We have carefully perused the Underlying Application preferred by the
Respondent before the High Court. The facts sought to be brought on record
relate to the subsequent debarment orders and their respective challenges.
Adjudication in the Civil Suit will be incomplete and ineffective if the
consequent facts are not brought on record. This is due to the fact that the
subsequent debarment orders and related events form a continuous chain
finding its genesis in the memo dated 08.03.2016. For instance, the Respondent
has made a claim for an amount to be paid to it by penalising the Appellants
for wrongfully issuing the First Debarment Order.
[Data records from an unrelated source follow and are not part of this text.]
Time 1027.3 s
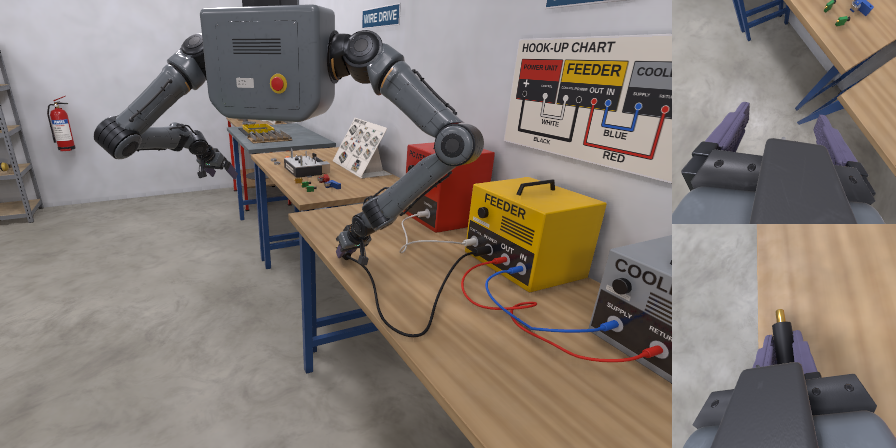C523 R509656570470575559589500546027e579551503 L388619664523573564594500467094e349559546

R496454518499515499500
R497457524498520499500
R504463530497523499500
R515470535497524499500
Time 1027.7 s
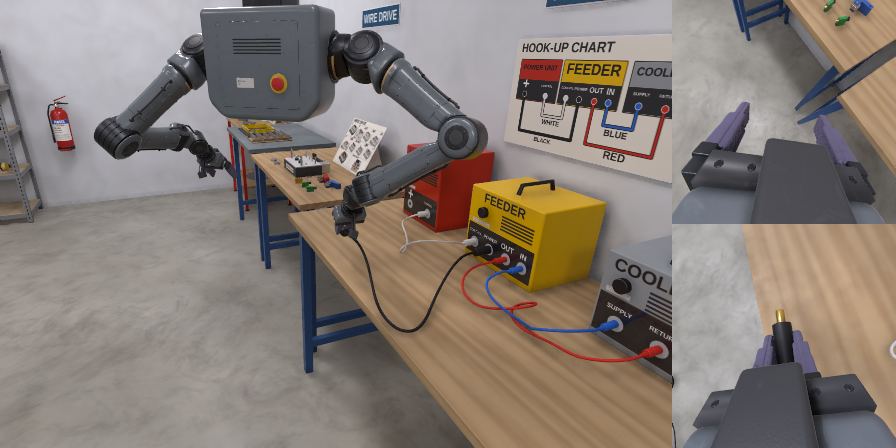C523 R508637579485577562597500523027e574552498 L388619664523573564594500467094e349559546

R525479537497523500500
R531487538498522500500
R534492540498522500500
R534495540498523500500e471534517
The subsequent debarment
orders all arise as a part of the same event and hence, its effect on the claim
of the Respondent, if any, must be adjudicated together. Accordingly, we hold
that the subsequent events form a continuous cause of action for which a fresh
suit is not to be filed, as it does not change the nature and character of the
Civil Suit.
23.
The learned counsel for the Appellants has strongly urged that even considering
the COVID-19 relaxation, the limitation period for challenging the Underlying
Debarment Order expires on 14.10.2022. We find ourselves unable to agree with
the said submission. The issue regarding the legality of the Underlying
Debarment Order was kept open vide order dated 24.01.2020; hence forming the
last event in the continuous cause of action. Accordingly, the Underlying
Application is well within the limitation period taking into account the
continuous cause of action.
24.
The learned counsel for the Appellants has further urged that the dismissal of
the first amendment application as withdrawn vide order dated 13.01.2021
precludes the Respondent from filing the Underlying Application as underOrder
XXIII Rule 1 of the CPC, the same amounts to an abandonment of claim. The core
of Section 12 of the CPC read with Order XXIII Rule 1 is that no suit
lies on the same cause of action if the plaintiff has abandoned their claim. In
the present case, the same is not attracted as the circumstances give rise to a
continuous cause of action resulting in a situation where both the amendment
applications were filed at different points of time and the former was not
adjudicated on merits.
25.
Lastly, we consider the submission made by the Appellants regarding the
non-issuance of a notice as per Section 80 of the CPC prior to the
filing of the Underlying Application. It is apposite to reproduce the relevant
portion of Section 80 of the CPC as relied on by the Appellants:
“80. Notice.— Save as
otherwise provided in sub- section (2), no suits shall be instituted against
the Government (including the Government of the State of Jammu and Kashmir)] or
against a public officer in respect of any act purporting to be done by such
public officer in his official capacity, until the expiration of two months
next after notice in writing has been delivered to, or left at the office of.”
26.
We have already observed that the amendment sought amounts to a continuous
cause of action and maintains the nature and character of the suit and to that
extent, Section 80 of the CPC is irrelevant to the case at hand.
27.
In view of the above, no good reasons are seen to interfere with the impugned
order. The appeal stands dismissed without any order on costs.